I thought a child psychiatrist was almost impossible to find? The problem as how I see it is nurse practitioners commonly take on child and adolescent patients without any additional training. While a child and adolescent psychiatrist is the gold standard I much rather a general psychiatrist seeing my nephew than a nurse practitioner..
 
If you take a look at their data, they expect roughly 10k new psychiatrists from 2016-2030 and 5k new CAP from 2016-2030. That would mean for every 3 adult residents, 1 goes into child fellowship from 2016-2030 unless their is somehow an explosive increase in Peds --> CAP portal programs. Is this the actual data at present date?
 
Covid article? If parents do their jobs, kids aren’t bullied, no one needs to focus on their limited grades from online schoolwork, no social situations to worry about, and kids play video games constantly, the need for CAP may decrease and peds endo may increase in the short term.
 
They updated this in their recent projection. I think the surplus is only ~500 now
 
Whenever I meet a fellowship trained psychiatrist, they are almost always CAP. Maybe thats not the norm. Have yet to meet forensics, neuropsych, and a few others. Not sure what thats worth.
 
Wow. Looks like CAP will oversaturate the market soon.
 
This report seems to be suggesting only a small deficit of CAPs right now. I don't have numbers on me, but that just feels inaccurate.
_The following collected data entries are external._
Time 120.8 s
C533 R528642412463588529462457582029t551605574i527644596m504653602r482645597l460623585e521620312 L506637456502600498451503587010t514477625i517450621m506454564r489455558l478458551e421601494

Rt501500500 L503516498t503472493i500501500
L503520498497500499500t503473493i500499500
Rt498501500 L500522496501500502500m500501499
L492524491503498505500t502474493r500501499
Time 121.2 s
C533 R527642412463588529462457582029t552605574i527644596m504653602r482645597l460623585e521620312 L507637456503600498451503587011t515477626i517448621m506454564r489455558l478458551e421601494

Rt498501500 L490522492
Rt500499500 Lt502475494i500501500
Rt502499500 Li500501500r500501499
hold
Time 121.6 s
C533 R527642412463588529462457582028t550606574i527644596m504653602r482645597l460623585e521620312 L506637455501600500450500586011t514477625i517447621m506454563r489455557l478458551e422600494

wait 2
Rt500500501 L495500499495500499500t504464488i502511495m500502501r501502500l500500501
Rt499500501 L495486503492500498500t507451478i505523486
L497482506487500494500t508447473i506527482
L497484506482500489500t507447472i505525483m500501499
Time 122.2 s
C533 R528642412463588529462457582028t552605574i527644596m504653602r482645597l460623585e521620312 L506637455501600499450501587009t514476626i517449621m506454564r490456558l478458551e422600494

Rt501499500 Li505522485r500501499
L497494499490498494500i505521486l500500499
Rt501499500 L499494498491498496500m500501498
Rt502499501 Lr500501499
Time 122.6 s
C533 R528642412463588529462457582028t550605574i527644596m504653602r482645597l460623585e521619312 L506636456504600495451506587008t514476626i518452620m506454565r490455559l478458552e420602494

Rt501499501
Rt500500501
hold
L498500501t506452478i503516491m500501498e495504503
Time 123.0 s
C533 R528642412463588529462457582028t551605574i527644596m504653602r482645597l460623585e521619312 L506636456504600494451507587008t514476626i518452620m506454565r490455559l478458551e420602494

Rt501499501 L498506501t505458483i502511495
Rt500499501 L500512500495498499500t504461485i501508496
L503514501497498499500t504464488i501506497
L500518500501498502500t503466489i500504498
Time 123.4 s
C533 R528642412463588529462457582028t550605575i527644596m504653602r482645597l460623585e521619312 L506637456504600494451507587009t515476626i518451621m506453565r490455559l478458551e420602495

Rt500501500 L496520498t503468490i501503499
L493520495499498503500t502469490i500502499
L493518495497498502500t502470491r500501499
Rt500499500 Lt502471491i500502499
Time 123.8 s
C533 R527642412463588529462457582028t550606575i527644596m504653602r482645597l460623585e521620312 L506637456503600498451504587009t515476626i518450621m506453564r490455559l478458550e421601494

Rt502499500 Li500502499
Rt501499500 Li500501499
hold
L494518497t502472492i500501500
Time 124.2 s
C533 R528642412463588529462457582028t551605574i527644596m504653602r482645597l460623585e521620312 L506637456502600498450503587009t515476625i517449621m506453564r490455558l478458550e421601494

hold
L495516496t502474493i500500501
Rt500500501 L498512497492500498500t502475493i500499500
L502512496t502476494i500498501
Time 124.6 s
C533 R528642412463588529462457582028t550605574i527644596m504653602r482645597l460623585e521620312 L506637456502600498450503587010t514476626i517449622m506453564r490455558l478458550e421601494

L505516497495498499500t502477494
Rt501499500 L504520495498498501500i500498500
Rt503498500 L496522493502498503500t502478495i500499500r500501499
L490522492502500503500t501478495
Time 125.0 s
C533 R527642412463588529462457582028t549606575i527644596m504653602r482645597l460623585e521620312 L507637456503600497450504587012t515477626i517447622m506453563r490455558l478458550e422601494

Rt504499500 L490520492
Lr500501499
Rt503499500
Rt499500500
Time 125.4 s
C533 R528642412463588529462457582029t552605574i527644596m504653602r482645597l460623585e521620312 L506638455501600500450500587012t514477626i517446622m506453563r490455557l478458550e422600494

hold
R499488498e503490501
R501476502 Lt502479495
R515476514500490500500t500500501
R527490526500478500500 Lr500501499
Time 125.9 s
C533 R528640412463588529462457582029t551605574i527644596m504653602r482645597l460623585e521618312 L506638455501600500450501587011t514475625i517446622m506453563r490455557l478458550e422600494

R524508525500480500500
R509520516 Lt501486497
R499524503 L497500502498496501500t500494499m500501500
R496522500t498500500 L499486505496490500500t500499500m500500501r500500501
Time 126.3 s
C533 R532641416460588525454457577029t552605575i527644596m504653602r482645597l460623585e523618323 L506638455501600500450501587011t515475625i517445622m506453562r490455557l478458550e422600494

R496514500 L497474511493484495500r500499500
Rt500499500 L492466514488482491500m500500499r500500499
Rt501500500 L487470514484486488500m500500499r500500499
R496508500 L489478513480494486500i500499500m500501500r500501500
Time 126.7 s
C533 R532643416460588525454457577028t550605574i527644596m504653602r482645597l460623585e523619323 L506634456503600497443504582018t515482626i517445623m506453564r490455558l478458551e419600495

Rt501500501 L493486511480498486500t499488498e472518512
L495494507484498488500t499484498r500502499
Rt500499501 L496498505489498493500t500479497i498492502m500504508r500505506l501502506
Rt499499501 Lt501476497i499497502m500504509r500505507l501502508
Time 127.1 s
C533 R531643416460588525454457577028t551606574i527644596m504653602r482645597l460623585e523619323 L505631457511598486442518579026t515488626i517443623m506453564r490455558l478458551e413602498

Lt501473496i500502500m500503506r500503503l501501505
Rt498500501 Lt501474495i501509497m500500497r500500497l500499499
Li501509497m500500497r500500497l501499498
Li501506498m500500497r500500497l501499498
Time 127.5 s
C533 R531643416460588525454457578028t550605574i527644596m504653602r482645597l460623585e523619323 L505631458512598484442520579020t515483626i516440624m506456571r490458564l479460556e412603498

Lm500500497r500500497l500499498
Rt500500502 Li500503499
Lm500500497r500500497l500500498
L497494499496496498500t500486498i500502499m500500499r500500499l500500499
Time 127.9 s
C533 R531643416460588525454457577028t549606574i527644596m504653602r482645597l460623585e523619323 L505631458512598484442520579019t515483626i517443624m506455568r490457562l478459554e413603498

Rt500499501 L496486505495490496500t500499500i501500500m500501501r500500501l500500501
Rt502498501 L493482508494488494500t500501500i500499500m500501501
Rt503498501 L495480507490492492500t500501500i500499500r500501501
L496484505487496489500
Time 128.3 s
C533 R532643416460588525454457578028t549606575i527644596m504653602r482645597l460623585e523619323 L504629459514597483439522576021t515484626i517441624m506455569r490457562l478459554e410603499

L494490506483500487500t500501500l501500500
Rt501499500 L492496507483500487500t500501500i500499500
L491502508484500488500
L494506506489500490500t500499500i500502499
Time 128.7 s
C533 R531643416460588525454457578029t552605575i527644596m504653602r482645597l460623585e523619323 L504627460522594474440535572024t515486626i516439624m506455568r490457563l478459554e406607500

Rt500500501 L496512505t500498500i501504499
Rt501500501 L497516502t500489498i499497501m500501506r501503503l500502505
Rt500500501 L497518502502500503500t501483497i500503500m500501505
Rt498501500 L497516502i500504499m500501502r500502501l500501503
Is any of this trustworthy?
 
This report seems to be suggesting only a small deficit of CAPs right now. I don't have numbers on me, but that just feels inaccurate. Is any of this trustworthy?

These HRSA numbers usually have no idea what they're talking about and the way they calculate supply/demand is totally opaque. Most counties in the US right now have no child psychiatrists (see below).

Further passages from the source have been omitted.